On target are Kyiv’s hypersonic forces Nutcracker missile and ballistic Iskander rocket. Both can carry a nuclear warhead and would be banned under the INF Treaty. These weapons signal an alarming return to Cold War style posing eye to eyewith great powers increasing their military capacity. Their use underscores Moscow’s accelerated missile development. But it also raises questions about the implications of a nuclear-tipped Oreshnik missile – capable of hitting European capitals within 12 to 16 minutes – for NATO security.

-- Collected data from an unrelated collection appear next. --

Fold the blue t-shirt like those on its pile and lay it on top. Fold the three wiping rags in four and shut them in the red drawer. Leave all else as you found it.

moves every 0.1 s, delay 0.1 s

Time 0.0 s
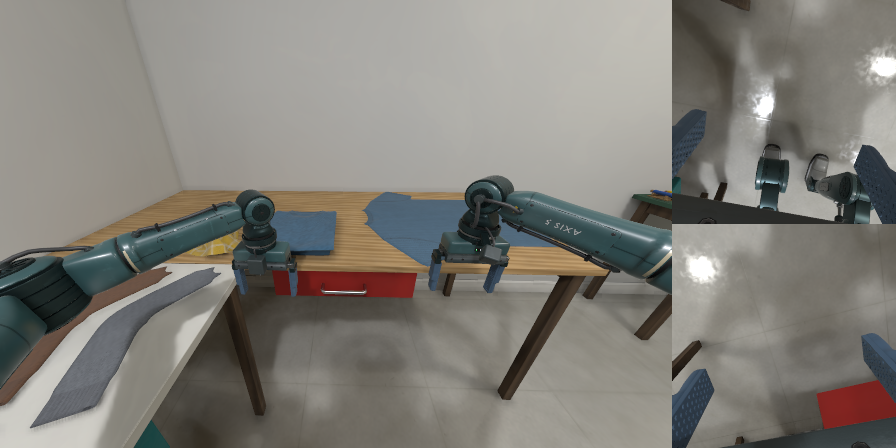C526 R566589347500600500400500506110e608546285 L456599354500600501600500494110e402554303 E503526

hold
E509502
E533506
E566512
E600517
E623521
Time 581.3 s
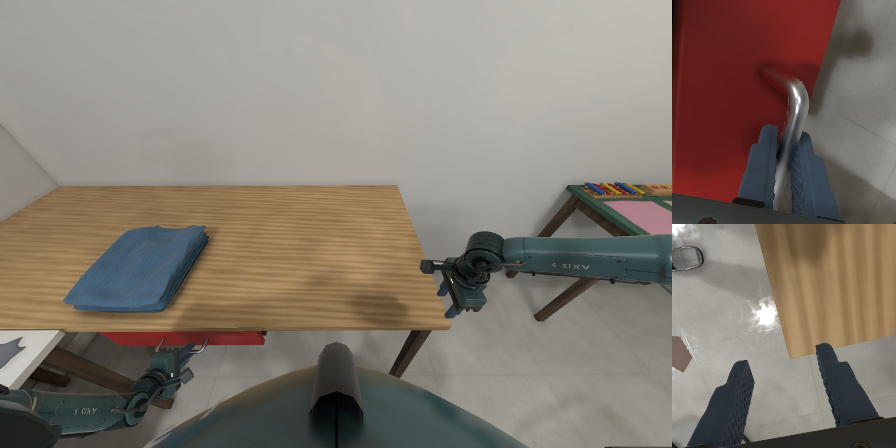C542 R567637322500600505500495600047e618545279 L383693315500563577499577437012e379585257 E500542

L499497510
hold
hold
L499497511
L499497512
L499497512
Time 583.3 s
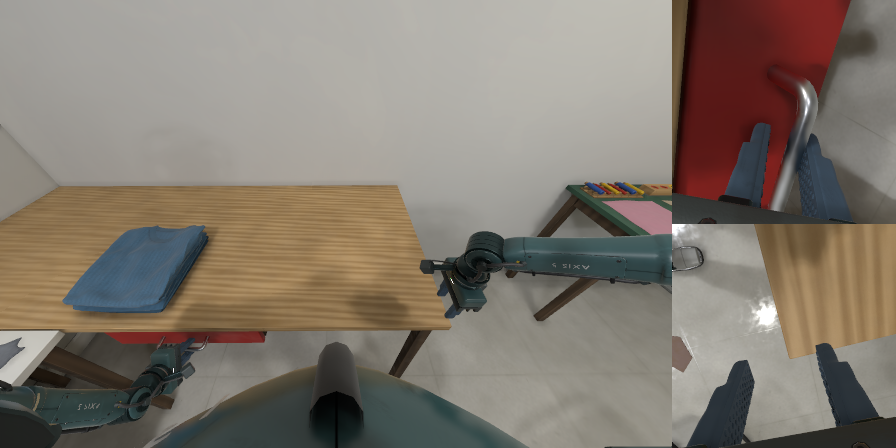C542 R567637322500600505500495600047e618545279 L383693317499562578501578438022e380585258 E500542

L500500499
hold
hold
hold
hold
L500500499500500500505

Deploying such missiles runs the risk of being abandoned arms control. The Cold War INF Treaty, banning land-launched ballistic and cruise missiles with a range between 500 and 5,500 km, limited nuclear escalation in Europe. Its expiration, as the UN warned, removed “an invaluable deterrent to nuclear war.” History offers lessons. In 1983 US plans to deploy such missiles in Europe – including Britain – sparked mass protests. Tensions peaked this year during the “A capable shooter” exercise misinterpreted by Moscow as preparation for nuclear war. Alarmed, Ronald Reagan eased fears, leading to the INF Treaty and broader arms reductions.

Unlike Mr. Reagan, the US president-elect is not interested in such statesmanship. Mr. Putin, more insecure than his Soviet predecessors, embraces handlerecently lowering Russia’s nuclear threshold. Under Barack Obama, arms control advanced with then-Russian leader Dmitry Medvedev signing the New Start Treaty limiting deployed strategic nuclear warheads. But Mr. Putin’s return to power in 2012. froze progress by subsequent transaction.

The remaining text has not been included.